Abstract

Image edge gradient direction not only contains important information of the shape, but also has a simple, lower complexity characteristic. Considering that the edge gradient direction histograms and edge direction autocorrelogram do not have the rotation invariance, we put forward the image retrieval algorithm which is based on edge gradient orientation statistical code (hereinafter referred to as EGOSC) by sharing the application of the statistics method in the edge direction of the chain code in eight neighborhoods to the statistics of the edge gradient direction. Firstly, we construct the -direction vector and make maximal summation restriction on EGOSC to make sure this algorithm is invariable for rotation effectively. Then, we use Euclidean distance of edge gradient direction entropy to measure shape similarity, so that this method is not sensitive to scaling, color, and illumination change. The experimental results and the algorithm analysis demonstrate that the algorithm can be used for content-based image retrieval and has good retrieval results.

1. Introduction

For current content-based image retrieval (CBIR) applications, color, texture, shape, and spatial relationship of image are the most commonly used retrieving features. Generally, shape is the feature linking most closely to the target object, and the object’s shape does not vary as the environment changes. Therefore, shape appears to be a consistent feature of an object, and thus a more advantageous retrieving feature, compared to color and texture. Shape representation refers to the technique that processes or calculates objects’ shapes, by using a certain method, to form a feature vector. Feature vector should not be sensitive to translation, rotation, and scale changes of the same target object to the largest extent. In general, shape representation methods are divided into two categories [13]: edge-based methods and region-based methods.

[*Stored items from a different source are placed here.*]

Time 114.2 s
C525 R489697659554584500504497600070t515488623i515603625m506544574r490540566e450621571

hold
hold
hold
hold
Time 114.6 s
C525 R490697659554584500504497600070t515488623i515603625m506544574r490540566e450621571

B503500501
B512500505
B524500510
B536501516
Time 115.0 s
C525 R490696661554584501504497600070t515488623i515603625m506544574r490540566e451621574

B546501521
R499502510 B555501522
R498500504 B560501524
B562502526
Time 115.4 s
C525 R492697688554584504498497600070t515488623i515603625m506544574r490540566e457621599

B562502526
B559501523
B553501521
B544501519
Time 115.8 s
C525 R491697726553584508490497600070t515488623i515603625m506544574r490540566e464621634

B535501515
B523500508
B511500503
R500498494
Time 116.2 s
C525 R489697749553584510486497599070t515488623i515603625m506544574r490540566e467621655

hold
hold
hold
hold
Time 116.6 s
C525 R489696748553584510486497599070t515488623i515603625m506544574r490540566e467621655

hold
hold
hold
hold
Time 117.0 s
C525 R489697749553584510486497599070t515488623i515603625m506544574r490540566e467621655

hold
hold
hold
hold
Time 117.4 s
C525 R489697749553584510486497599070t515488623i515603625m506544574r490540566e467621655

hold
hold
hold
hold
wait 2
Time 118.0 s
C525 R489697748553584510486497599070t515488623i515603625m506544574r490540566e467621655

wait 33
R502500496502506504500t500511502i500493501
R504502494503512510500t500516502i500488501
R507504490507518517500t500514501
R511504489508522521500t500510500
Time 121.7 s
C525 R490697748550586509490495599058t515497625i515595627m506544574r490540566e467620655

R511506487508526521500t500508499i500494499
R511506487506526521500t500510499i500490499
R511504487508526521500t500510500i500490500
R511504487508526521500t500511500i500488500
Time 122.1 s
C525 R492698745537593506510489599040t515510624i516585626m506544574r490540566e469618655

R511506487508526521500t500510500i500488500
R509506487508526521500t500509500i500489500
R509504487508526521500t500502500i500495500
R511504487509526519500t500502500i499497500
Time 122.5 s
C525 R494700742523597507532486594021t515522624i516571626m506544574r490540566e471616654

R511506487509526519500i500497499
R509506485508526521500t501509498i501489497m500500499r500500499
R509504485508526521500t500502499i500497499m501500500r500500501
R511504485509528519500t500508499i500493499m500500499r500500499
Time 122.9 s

Among the edge-based feature representation methods, chain code [1] is one of the most important and widely applied representation method. The main idea of edge-based feature is to represent a curve via interconnected segment sequences, formed by a number of the straight segments with specified directions and lengths. A previous study [4] hypothesized that a novel chain code of intersection angles, that is, using a chain of angle-sequence, which is formed by intersection angle between adjacent segments, to represent the curve. Another previous study [5] suggested an improvement on the chain code representation method by hypothesizing a minimal summation statistical direction code (MSSDC), which successfully acquires independence for translation, rotation, scaling invariance, and the starting point. However, the method using chain code to represent the edge shape needs a lot of prior-period image processing works, and the algorithm of extracting chain code is also complicated. In addition, when chain code is applied to represent the images with complex edges, there is a high chance of ambiguity in the trend of the chain code, also restricting the application of chain code in image retrieval.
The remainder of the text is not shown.